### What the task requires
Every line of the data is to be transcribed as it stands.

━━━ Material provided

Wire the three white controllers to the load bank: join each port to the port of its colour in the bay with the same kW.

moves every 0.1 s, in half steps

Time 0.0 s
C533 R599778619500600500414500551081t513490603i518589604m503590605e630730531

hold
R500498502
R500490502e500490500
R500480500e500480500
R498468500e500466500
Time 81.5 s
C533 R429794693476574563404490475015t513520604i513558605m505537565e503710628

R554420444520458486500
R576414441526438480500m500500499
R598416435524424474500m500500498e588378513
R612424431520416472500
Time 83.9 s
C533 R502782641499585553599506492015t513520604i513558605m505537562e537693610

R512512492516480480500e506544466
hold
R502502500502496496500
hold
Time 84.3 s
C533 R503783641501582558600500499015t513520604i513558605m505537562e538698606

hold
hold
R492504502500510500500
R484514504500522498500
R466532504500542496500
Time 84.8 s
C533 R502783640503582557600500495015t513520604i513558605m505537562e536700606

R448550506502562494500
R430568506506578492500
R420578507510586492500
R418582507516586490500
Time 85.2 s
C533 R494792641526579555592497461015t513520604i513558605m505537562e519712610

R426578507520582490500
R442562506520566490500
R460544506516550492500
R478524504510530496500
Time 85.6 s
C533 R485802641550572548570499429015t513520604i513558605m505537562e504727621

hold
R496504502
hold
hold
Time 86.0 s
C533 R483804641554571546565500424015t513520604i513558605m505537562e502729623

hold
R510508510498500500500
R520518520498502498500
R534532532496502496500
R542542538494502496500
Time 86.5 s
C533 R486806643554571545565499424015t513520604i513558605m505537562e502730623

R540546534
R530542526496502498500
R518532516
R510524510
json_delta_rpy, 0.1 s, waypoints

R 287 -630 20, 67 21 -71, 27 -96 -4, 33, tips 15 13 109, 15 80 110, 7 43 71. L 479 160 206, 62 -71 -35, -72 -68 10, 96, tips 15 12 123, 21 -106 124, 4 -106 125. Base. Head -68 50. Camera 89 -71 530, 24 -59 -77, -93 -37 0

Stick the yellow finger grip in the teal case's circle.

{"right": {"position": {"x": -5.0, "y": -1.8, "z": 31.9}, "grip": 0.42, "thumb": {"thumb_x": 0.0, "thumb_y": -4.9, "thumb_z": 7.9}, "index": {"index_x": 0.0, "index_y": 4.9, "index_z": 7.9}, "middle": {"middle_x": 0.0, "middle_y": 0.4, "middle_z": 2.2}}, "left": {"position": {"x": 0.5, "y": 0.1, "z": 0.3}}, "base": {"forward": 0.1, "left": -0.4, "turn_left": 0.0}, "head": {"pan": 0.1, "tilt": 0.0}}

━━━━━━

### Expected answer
Wire the three white controllers to the load bank: join each port to the port of its colour in the bay with the same kW.

moves every 0.1 s, in half steps

Time 0.0 s
C533 R599778619500600500414500551081t513490603i518589604m503590605e630730531

hold
R500498502
R500490502e500490500
R500480500e500480500
R498468500e500466500
Time 81.5 s
C533 R429794693476574563404490475015t513520604i513558605m505537565e503710628

R554420444520458486500
R576414441526438480500m500500499
R598416435524424474500m500500498e588378513
R612424431520416472500
Time 83.9 s
C533 R502782641499585553599506492015t513520604i513558605m505537562e537693610

R512512492516480480500e506544466
hold
R502502500502496496500
hold
Time 84.3 s
C533 R503783641501582558600500499015t513520604i513558605m505537562e538698606

hold
hold
R492504502500510500500
R484514504500522498500
R466532504500542496500
Time 84.8 s
C533 R502783640503582557600500495015t513520604i513558605m505537562e536700606

R448550506502562494500
R430568506506578492500
R420578507510586492500
R418582507516586490500
Time 85.2 s
C533 R494792641526579555592497461015t513520604i513558605m505537562e519712610

R426578507520582490500
R442562506520566490500
R460544506516550492500
R478524504510530496500
Time 85.6 s
C533 R485802641550572548570499429015t513520604i513558605m505537562e504727621

hold
R496504502
hold
hold
Time 86.0 s
C533 R483804641554571546565500424015t513520604i513558605m505537562e502729623

hold
R510508510498500500500
R520518520498502498500
R534532532496502496500
R542542538494502496500
Time 86.5 s
C533 R486806643554571545565499424015t513520604i513558605m505537562e502730623

R540546534
R530542526496502498500
R518532516
R510524510
json_delta_rpy, 0.1 s, waypoints

R 287 -630 20, 67 21 -71, 27 -96 -4, 33, tips 15 13 109, 15 80 110, 7 43 71. L 479 160 206, 62 -71 -35, -72 -68 10, 96, tips 15 12 123, 21 -106 124, 4 -106 125. Base. Head -68 50. Camera 89 -71 530, 24 -59 -77, -93 -37 0

Stick the yellow finger grip in the teal case's circle.

{"right": {"position": {"x": -5.0, "y": -1.8, "z": 31.9}, "grip": 0.42, "thumb": {"thumb_x": 0.0, "thumb_y": -4.9, "thumb_z": 7.9}, "index": {"index_x": 0.0, "index_y": 4.9, "index_z": 7.9}, "middle": {"middle_x": 0.0, "middle_y": 0.4, "middle_z": 2.2}}, "left": {"position": {"x": 0.5, "y": 0.1, "z": 0.3}}, "base": {"forward": 0.1, "left": -0.4, "turn_left": 0.0}, "head": {"pan": 0.1, "tilt": 0.0}}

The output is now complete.